Personal information
- Full name: Robert Peter Bradley
- Born: 10 September 1924 Preston, Victoria
- Died: 4 August 1999 (aged 74)
- Original team: Moonee Ponds YCW
- Height: 177 cm (5 ft 10 in)
- Weight: 76 kg (168 lb)

Playing career^{1}
- Years: Club / Games (Goals)
- 1947–1950: Essendon / 62 (5)
- 1952–1953: Camberwell / 38 (39 plus)
- ^{1} Playing statistics correct to the end of 1950.

= Bob Bradley (footballer) =

Australian rules footballer (1924–1999)

Robert Peter Bradley (10 September 1924 - 4 August 1999) was an Australian rules footballer who played for Essendon in the VFL during the late 1940s.

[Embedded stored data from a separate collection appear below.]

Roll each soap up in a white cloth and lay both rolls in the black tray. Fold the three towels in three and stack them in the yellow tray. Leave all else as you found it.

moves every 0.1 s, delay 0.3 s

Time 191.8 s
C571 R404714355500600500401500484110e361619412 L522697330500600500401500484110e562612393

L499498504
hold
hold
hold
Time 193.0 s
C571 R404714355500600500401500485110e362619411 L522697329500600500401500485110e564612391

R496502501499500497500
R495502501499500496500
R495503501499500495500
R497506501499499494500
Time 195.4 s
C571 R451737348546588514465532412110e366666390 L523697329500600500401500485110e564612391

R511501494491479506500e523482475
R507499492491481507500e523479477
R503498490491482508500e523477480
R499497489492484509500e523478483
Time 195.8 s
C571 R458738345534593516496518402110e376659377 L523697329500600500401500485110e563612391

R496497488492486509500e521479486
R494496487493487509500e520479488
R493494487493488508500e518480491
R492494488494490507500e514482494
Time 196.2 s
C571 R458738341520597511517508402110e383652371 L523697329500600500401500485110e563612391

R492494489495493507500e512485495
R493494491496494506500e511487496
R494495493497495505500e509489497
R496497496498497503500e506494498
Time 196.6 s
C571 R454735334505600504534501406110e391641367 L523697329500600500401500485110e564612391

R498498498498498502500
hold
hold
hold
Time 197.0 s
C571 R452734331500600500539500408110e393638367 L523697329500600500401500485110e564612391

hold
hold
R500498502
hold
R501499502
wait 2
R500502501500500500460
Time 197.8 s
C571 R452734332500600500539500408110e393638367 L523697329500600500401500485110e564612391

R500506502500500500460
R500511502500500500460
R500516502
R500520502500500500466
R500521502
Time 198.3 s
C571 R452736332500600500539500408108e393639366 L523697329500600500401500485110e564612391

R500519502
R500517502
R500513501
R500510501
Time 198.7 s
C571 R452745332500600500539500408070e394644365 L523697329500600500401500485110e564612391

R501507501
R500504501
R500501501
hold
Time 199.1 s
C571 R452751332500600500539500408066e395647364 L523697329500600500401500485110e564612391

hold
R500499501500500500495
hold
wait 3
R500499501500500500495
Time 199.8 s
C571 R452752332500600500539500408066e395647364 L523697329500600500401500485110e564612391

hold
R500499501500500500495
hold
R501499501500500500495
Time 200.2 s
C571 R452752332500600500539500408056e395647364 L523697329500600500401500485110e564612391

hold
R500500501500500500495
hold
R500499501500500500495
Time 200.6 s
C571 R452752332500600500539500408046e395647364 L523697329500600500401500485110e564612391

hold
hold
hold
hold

Bradley attended St Joseph's CBC North Melbourne in the period around 1938 to 1940. While at school he developed his sporting abilities, eventually gaining places in its senior cricket team and senior football team in 1940. He served as a leading aircraftman in the Royal Australian Air Force during the Second World War.

Bradley went on to join his local club and was one of Essendon's wingmen in their strong Dick Reynolds led side. They made the grand final in each of the four seasons which Bradley played and he was part of three of them. After playing in losing grand finals in his first two seasons he was a member of Essendon's 1949 premiership team. It was the 1950 decider that he missed out on, due to a shoulder injury.